The Mini Shai-Hulud malware campaign has compromised more than 600 npm packages in a widespread supply chain attack, targeting developer credentials and CI/CD secrets across major software ecosystems [1, 2]. The threat actor, identified by researchers as TeamPCP, has systematically hijacked legitimate release pipelines to inject malicious code into widely used tools, including packages tied to TanStack, Red Hat Cloud Services, SAP, and Mistral AI [1, 2, 3].
The campaign reached a peak in mid-May 2026, when attackers published 84 malicious versions across 42 TanStack packages within a six-minute window [1]. These packages, some of which receive over 12 million weekly downloads, were modified to include a 2.3MB obfuscated payload designed to steal environment variables, GitHub tokens, and cloud credentials [1]. By abusing the pull_request_target pattern and GitHub Actions cache poisoning, the attackers successfully generated malicious packages that carried valid SLSA Build Level 3 provenance attestations, making the compromised releases appear legitimate to automated security checks [1, 2].
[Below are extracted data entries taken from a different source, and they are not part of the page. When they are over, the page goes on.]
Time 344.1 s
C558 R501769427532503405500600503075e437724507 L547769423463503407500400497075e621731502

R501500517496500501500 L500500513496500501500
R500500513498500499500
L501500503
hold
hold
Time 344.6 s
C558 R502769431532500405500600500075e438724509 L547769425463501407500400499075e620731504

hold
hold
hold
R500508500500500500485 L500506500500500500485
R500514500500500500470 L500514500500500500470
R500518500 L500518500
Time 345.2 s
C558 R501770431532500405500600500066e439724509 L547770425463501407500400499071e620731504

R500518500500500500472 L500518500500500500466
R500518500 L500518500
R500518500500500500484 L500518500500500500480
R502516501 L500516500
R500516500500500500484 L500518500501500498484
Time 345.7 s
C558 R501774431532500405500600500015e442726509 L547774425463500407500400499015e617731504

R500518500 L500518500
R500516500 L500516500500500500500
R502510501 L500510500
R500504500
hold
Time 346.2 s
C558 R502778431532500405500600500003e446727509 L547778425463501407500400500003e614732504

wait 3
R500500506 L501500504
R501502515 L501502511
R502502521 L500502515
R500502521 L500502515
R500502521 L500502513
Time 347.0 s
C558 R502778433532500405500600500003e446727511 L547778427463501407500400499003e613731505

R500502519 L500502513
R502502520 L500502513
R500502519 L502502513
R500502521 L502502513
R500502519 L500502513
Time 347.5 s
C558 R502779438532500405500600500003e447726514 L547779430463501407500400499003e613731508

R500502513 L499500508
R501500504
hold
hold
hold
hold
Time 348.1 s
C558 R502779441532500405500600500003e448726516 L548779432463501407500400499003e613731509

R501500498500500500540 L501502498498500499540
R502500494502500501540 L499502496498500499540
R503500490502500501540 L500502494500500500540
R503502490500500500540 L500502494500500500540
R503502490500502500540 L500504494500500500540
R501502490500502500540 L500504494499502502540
TeamPCP’s tactics focus on persistence and lateral movement. Once a developer installs an infected package, the malware executes automatically, polling GitHub every 60 seconds to monitor for token revocations and attempting to exfiltrate sensitive data via typosquatted domains or GitHub API dead drops [1, 3]. The malware has evolved through several iterations, moving from SAP-related packages in April to broader targets like Red Hat’s @redhat-cloud-services namespace, which averages 80,000 weekly downloads [1, 2, 3]. While the malware’s branding has shifted from Dune-themed references to Greek mythology, the underlying tradecraft remains consistent [2].
The GitHub Advisory Database has rated the TanStack compromise as critical, warning that any CI/CD environment that installed affected versions on May 11, 2026, should be treated as fully compromised [1]. Security researchers advise organizations to immediately rotate all credentials reachable from the installation process, revoke npm publishing tokens, and conduct a thorough audit of cloud logs for unauthorized activity [1, 2].
The incident highlights a persistent vulnerability in modern development: even packages with verified build metadata can be weaponized if the underlying release pipeline is subverted. With the attackers actively targeting the secrets needed to push further malicious updates, the primary question for developers is whether their existing automated security controls are sufficient to detect a breach that masquerades as a trusted, signed release.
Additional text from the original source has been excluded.